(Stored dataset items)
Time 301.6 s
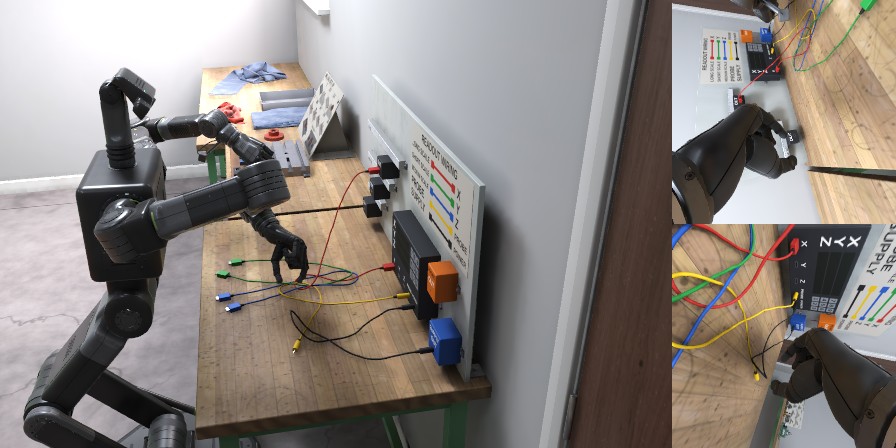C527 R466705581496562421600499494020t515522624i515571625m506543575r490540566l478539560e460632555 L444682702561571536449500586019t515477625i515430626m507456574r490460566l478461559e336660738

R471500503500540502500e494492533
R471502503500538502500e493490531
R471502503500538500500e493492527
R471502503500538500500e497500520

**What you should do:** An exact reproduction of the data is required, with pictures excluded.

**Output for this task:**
Time 301.6 s
C527 R466705581496562421600499494020t515522624i515571625m506543575r490540566l478539560e460632555 L444682702561571536449500586019t515477625i515430626m507456574r490460566l478461559e336660738

R471500503500540502500e494492533
R471502503500538502500e493490531
R471502503500538500500e493492527
R471502503500538500500e497500520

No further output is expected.